I've had well-written comments downvoted into oblivion in threads that also included another comment stating the exact same opinion slightly differently. I've had zingy one-liners upvoted to 100 or so. I've had discussions where the back and forth statements alternated between negative and positive karma.

I'm treating it as a study in human behavior around communications. So far my takeaways are:

- a zingy one-liner that agrees with the zeitgeist will be upvoted to the sky

- the same type of comment expressing a contrarian view will be buried

- timing matters: if you get a few downvotes early on, the downvote brigade will help ensure a continued slide

- downvoting to disagree is natural (meme theory and all that). What's interesting to me is how can one overcome the impulse to downvote and potentially seed a new idea in someone's brain.

3 comments

> timing matters: if you get a few downvotes early on, the downvote brigade will help ensure a continued slide

I think the comment kind and timing matter together. If the comment was reasonable but contrary to popular views, it will usually attract early downvotes, but over time I’ve noticed the score will normalize as more measured people visit the story over the day.

You really nailed it. I agree 100%.

It still riles me, when well reasoned opinions are downvoted.

Edited to add: Your comment is a brilliant example and I really don't get why it's downvoted <shrug>

I downvoted it because "a few outliers" does not remotely imply "100% random". Votes are pretty well correlated with comment quality, and being able to cite extreme exceptions is not a refutation of that.
You are right, it's not really random, but it can certainly feel that way.

I can throw the pedantry right back at you though: I didn't quote a percentage of randomness so I made a true statement. Some degree of randomness is present (if nothing else, it would be the percentage of readers having a bad day at that moment). So there :P

> I didn't quote a percentage of randomness

Ah, you're right, I blurred it with the comment that said they agree 100%.

>so I made a true statement.

No, you didn't, and it's not pedantry to say "don't dismiss a rating system because you can find the occasional outlier". That would be a big mistake, and merits being called out. Even speaking loosely, none of that justifies calling it "basically random".

The test of a discussion forum is whether good comments are generally pushed up (and vice versa) and how well that does compared to discussion forums in general. The occasional pathological case does not suddenly make it worthless or "basically random".

It's interesting that we had a back and forth discussion here. If we were talking in person, this kind of error correction would be natural (me: "it's random", you: "this is not what random is", me: "oh yeah, I'm using it in the colloquial sense, how silly of me, my main point...") but comments don't have that immediate feedback. At the same time they are not essays: one cannot spend as much time editing and forecast every small negative reaction.

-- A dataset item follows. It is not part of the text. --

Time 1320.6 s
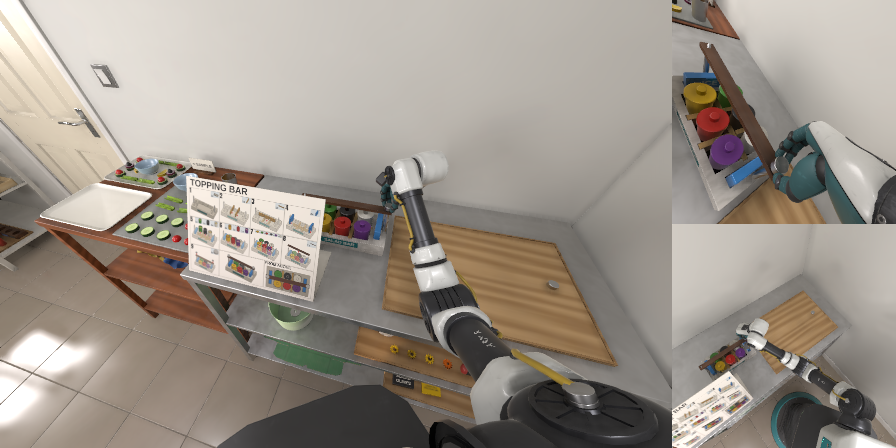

Thank you for an interesting discussion!

That's not what happened. You're wrong in the most charitable, colloquial sense too, and that should have been clear from my previous reply. You didn't just "goof" or speak casually, you mischaracterized what the voting patterns look like, or, at the very least, you need to back up your view with more than "hey! Look at these weird cases!"

"Basically random" looks nothing like what we see on HN.

I was actually half expecting some downvotes and thought it would be a cute bit of post-irony to downvote this to near-background color.
Ironic that your comment gets downvoted. The comments I see being downvoted usually are either offtopic, self-promotion, or ignorant.